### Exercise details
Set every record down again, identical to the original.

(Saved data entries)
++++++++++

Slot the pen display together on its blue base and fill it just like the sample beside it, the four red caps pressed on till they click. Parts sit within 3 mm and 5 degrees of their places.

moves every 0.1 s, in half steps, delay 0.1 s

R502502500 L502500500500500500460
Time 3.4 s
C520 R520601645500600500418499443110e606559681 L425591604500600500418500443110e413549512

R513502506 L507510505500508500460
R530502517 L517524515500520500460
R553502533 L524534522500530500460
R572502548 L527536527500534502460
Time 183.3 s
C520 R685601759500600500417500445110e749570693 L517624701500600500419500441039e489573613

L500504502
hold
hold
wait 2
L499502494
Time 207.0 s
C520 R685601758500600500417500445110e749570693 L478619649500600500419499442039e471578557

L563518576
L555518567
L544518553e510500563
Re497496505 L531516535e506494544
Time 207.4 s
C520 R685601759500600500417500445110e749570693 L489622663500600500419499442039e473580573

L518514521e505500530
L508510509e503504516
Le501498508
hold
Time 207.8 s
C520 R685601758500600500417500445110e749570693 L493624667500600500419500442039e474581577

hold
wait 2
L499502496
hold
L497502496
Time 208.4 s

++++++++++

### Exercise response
Slot the pen display together on its blue base and fill it just like the sample beside it, the four red caps pressed on till they click. Parts sit within 3 mm and 5 degrees of their places.

moves every 0.1 s, in half steps, delay 0.1 s

R502502500 L502500500500500500460
Time 3.4 s
C520 R520601645500600500418499443110e606559681 L425591604500600500418500443110e413549512

R513502506 L507510505500508500460
R530502517 L517524515500520500460
R553502533 L524534522500530500460
R572502548 L527536527500534502460
Time 183.3 s
C520 R685601759500600500417500445110e749570693 L517624701500600500419500441039e489573613

L500504502
hold
hold
wait 2
L499502494
Time 207.0 s
C520 R685601758500600500417500445110e749570693 L478619649500600500419499442039e471578557

L563518576
L555518567
L544518553e510500563
Re497496505 L531516535e506494544
Time 207.4 s
C520 R685601759500600500417500445110e749570693 L489622663500600500419499442039e473580573

L518514521e505500530
L508510509e503504516
Le501498508
hold
Time 207.8 s
C520 R685601758500600500417500445110e749570693 L493624667500600500419500442039e474581577

hold
wait 2
L499502496
hold
L497502496
Time 208.4 s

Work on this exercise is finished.